Clearly, he gathered adoration from friends and acquaintances, but as his family, we never really knew him, not then anyway, not when we lived under the same roof, recycling his war stories.
My father was a hero. We experienced his nostalgia and memories daily even though we were insulated by thousands of miles and more than a dozen years from World War II. By the time John F. Kennedy ran for president, we owned our first television set and Chubby Checkers had invented a new dance called the Twist. For Rick and me, the accounts of Dachau and starvation and torture were from another world. In our world, we threw snowballs, built tree houses, and traipsed through the woods in our Daniel Boone hats. Still, the war became a solid part of our lives, a habit-forming companion at dinner or bedtime, slipping into casual conversation.
“How’d you get that scar on your chin, Daddy?” referring to the three-inch scar underscoring his lower lip.
Dad rested his arms on the table. His shirtsleeves always rolled to the elbows, exposed lean forearms massing into his Popeye the Sailor muscles. “Gestapo. With a rifle, they knocked out my teeth. Bashed me in the face.” He touched the scar. “I lost three teeth in front. Spit them out of my mouth. Drink your milk.” Folding his hands in front of his face, blocking the scar, he stared at his food. His hands were wide and solid, suited to the squarely rooted body of a five-foot-seven inch athlete, but he had the long perfect fingers of a priest, except they were strong and not delicate.

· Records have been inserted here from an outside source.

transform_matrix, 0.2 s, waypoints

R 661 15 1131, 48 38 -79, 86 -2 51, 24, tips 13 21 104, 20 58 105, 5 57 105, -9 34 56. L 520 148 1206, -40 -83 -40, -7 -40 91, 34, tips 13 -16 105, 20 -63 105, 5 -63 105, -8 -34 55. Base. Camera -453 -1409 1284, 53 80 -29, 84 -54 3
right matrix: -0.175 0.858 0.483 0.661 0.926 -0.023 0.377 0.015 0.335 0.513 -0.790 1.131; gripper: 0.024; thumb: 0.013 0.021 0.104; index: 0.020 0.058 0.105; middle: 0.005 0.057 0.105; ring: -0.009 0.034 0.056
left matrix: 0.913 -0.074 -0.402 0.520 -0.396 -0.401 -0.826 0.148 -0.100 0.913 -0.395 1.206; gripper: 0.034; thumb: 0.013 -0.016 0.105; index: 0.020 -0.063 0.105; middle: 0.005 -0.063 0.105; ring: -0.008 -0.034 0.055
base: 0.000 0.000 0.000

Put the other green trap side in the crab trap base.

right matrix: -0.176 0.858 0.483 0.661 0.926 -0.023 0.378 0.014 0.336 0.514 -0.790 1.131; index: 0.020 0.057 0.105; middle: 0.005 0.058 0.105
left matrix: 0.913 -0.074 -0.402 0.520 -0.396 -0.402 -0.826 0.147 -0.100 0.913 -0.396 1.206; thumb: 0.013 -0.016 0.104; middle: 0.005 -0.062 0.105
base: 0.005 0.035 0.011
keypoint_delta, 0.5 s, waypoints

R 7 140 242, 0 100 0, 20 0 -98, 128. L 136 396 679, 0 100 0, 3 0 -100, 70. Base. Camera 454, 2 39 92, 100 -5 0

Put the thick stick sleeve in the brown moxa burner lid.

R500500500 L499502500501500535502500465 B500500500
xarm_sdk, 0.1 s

I reached for my milk. “How come you have teeth now, Daddy?”
“The Polish army made me new false teeth. The Germans, they were butchers.”
Rick and I hardly noticed our food, transfixed by the superhero at the head of the table, until my mother intervened. Without looking up from her plate she said, “John, not now, not at the table.”
“Eat.” My father brandished his fork at us. “And be glad that you have food and drink.”
We processed one more unfinished story without a beginning or an end, filling in the blanks with our own imaginations.